Take our Diabetes example again.  There are SNOMED CT terms for each type.

      • Diabetes                           73211009
      • Diabetes – Type 1       46635009
      • Diabetes – Type 2       44054006

And these codes will never change – they will always mean the same thing in each clinic and system in which they are used.  This is a huge step forward from how we have stored the data in the past.  This starts to make the data truly useful – not just to the physician, but to the patient, governments and other organizations.

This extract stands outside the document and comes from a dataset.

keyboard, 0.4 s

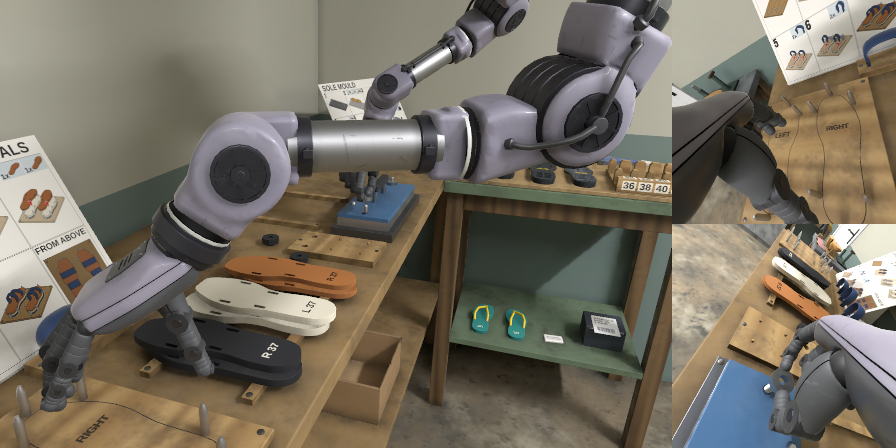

All EMR Data is not Equal…

Collecting better data is really just about entering better data.  Sounds simple enough – right?  Well – not really.  The first step toward entering better data is having a software application that allows you to do that.  By this I don’t mean just being able to pick a code from a list while entering a note.  But by being able to encode all entered data – whether it is problems, medications, labs and even recognizing typed text in entered chart notes!  The more data you are able to encode – the better off you and your patients will be in the future.  The second step is changing the data entry habits of users, so that they are choosing to enter discreet, coded data – rather than taking the easy way of just typing in text.  The old saying of “You can lead a horse to water, but you cannot make him drink” applies here.  There has to be perceived value to the physician in order for this to be adopted.  And the final step is to improve the data transfer/conversion capabilities so that when a clinic moves from one EMR to another, they do not lose all their high quality, discreet, coded data in the process.

With a system that allows you to encode all the entered data – you can move from asking questions like ‘Give me a list of all the patients in my practice who have diabetes?’ – to asking questions like ‘Give me a list of all my patients who are at risk of developing diabetes?’.  Imagine being able to be recall a patient and help them treat their condition before it develops in a real problem?  To be able to show them their risks and what they need to change and live a healthier life.

Without an EMR that properly encodes that entered data – you simply cannot provide these types of services that the public will come to demand in the near future.

So – no, not all EMR data is created equal.  It depends on how the data is stored, how it is encoded and how much of it is encoded.  If you don’t have an EMR that does and does it right – then you are just entering more ‘Dead-End’ data.